I've decided this year that I've published enough stories over the past four years of men's stories on why they took the marriage road with us. They are wonderful for new men who come to me for understanding, and I send them out to women who question why their husbands "chose" homosexuality over their families. As you come to understand homosexuality, you will realize this is not just about sex--it's about who a person is. Homosexuality is not just a sexual act--it's the entire make up of a person--and it is different than straight. Once you accept that, you'll be able to understand my philosophy that "gay men don't think straight." They are gay. I don't think gay. I'm straight. That doesn't mean better--it just means different. The men who sit home and torture you can't be honest to you because they won't be honest with themselves. I don't care how they touch you, feel you, tell you how they love you, or have sex with you. If they want a penis--that is the dividing line for me. Gay. Yes, to me it is black and white. Confusing to some of you--but definitely clear to me. Penis. Gay. Period.

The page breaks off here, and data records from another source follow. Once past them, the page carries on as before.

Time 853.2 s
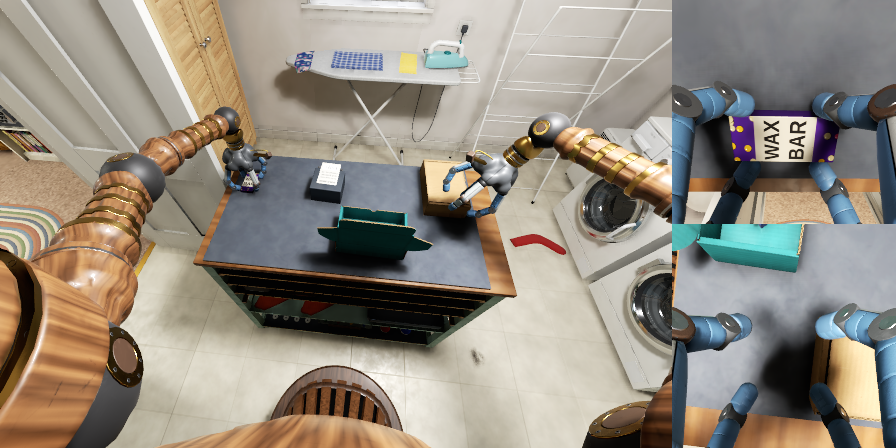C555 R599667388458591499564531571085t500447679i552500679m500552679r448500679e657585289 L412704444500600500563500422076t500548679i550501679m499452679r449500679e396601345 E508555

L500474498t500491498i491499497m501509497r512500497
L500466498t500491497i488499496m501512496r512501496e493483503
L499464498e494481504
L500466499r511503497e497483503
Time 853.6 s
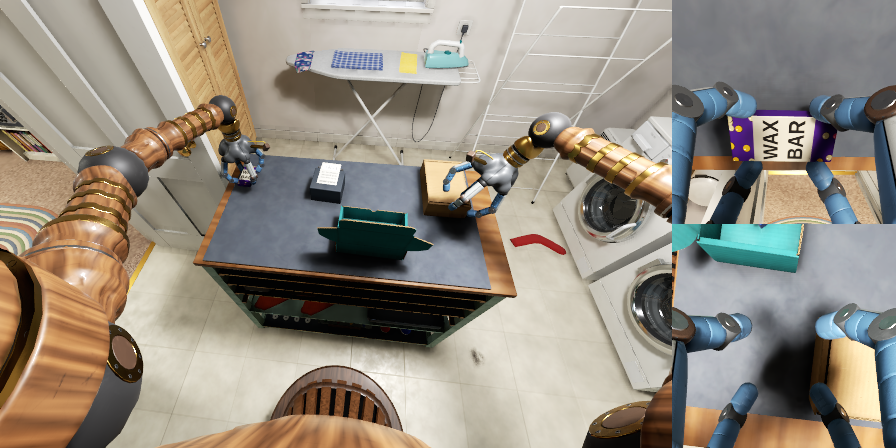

I listened to over 2,000 men in the past 30 years. I do understand their struggle and their battle. I support any man who wants to do the right thing--which is come out to you and tell you the truth. Of course, this is a battle sometimes because some men don't believe that telling the truth is the "best thing to do."

I am now asking those of you who would like to volunteer to help me convince these men that telling the truth to your wife is the least they can do. When I send men letters, I always explain the importance of:
1. Honesty
2. Responsibility
3. Doing this the right way

Some men listen to what I have to say. But I think that some prefer not to believe me and think I'll approve of them keeping the "secret" from you. I won't. Period. I am going to now share two different letters I recently received that are typical of letters I received from gay men throughout the year. I need your input in what you would like these men to know as far as being a straight wife. This won't be easy for you because you need to put "personal feelings" meaning anger and cursing on the side and instead answer with "emotional impact" statements that might get the point across.

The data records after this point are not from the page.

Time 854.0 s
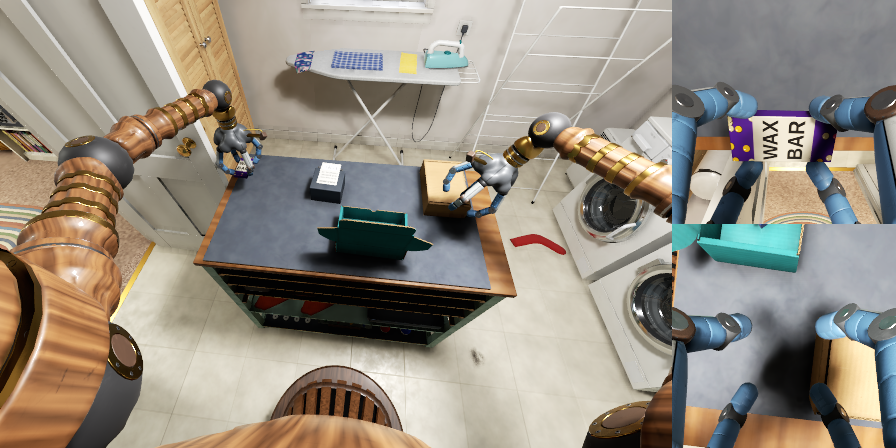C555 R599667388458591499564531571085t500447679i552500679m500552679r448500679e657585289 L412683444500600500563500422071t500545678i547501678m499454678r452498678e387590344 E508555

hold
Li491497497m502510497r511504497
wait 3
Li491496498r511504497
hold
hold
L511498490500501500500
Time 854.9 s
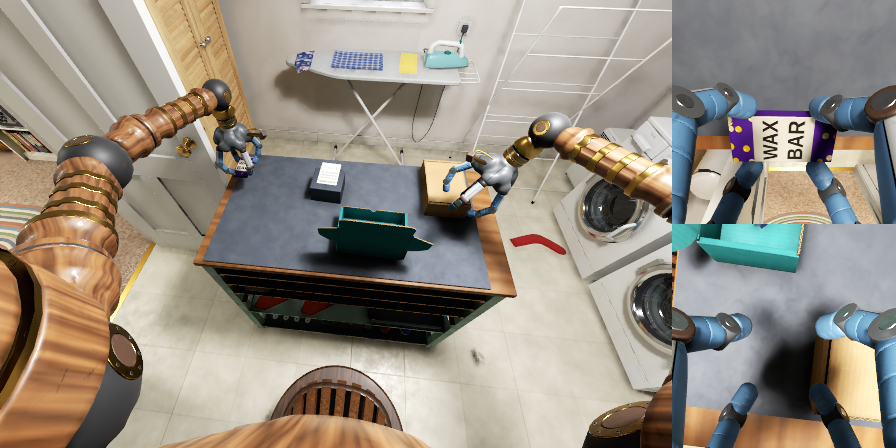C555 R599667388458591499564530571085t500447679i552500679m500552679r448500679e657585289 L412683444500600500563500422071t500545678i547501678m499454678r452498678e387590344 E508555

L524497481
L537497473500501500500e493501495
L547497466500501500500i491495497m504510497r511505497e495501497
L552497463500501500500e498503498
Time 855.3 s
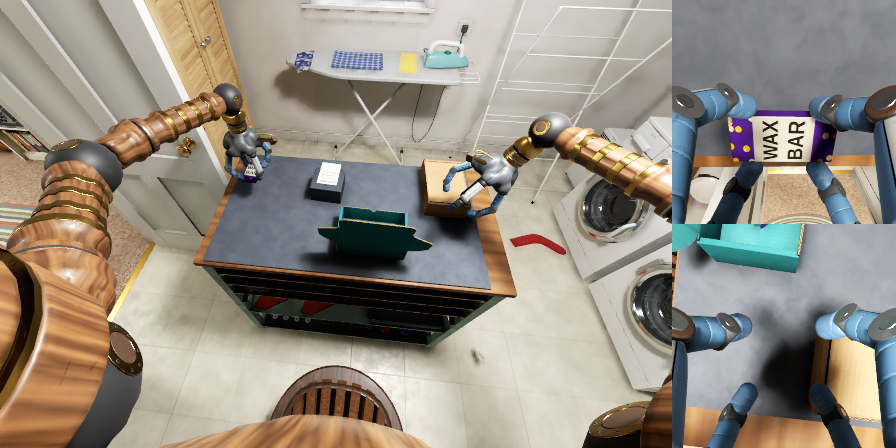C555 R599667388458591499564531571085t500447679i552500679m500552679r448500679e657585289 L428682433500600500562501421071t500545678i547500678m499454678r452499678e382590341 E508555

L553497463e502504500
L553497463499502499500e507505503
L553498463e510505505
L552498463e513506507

I want to be able to share with men who write to me your deep feelings of hurt and devastation in a way that they will "get it." Believe it or not, sometimes it does matter. For example, one man who was dating a gay married man recently wrote to me that:
I have just spent all morning reading your articles and going over your Website  - you are truly remarkable for your courage and conviction.

I was being so selfish - enjoying the passion and excitement of having this affair and not considering 'the wife'. I justified it for a while - thinking 'she must know, and perhaps she gets enough out of the marriage (children, money, lifestyle, etc) that she is accepting. But now after reading your material, I feel like a fool. She must be harboring such confusion, and perhaps even deep sadness. 

I like getting letters from what I call "Other Men" because it is easier most of the time to work with them to realize how much hurt they are causing an unsuspecting wife. By the time the other man writes to me (a few dozen every year), your gay husband is usually cheating on him as well.  
I will reprint two letters that I received during 2014 anonymously with you from two of the husbands who asked me for help:


From this past February:

Dear Bonnie,
I have been married for 24 years to a wonderful woman. When I married her, I believed we would live together and die together because I loved her so much. Yes, I did have attractions to certain males but I believed that was normal for teenage guys. One time an uncle molested me at the age of 14 and told me it's normal for all men to experiment--that way they would know what kind of sex they really wanted when they were older.

I didn't like him touching me, and thankfully, he didn't do anything painful to me like intercourse. I felt so guilty after that, but he was my uncle who loved me and he was also my mother's brother.
I tried to put that occasion (one time only) out of my mind because I was too afraid to tell anyone. When I was 17 or 18, I would see other guys in the locker room in school and sometimes think about how it would feel if they had touched me instead. I then pushed those thoughts away knowing they were wrong. I wasn't "that kind of a guy."

When I met my wife in 1989, I immediately was attracted to her. She was beautiful with long brown hair and green eyes. We both had two of the same college classes, so we were spending a lot of time together. We found we had so much in common and our personalities really blended well. I had gone out with other girls and dated in high school, but it was casual dating and nothing serious.

My wife and I became inseparable, and within the year, we took our vows as husband and wife. Our first decade together was wonderful. We were in our early 20's when we got married, and sex was good. We didn't have a lot of it sometimes because we started a family within two years. Sometimes we were just too beat to get around to it. I started working extra hours to support the family and was tired a lot at the end of the day. Sex wasn't the first thing on my mind.  I guess it wasn't that much on my wife's mind either although she did bring it up from time to time.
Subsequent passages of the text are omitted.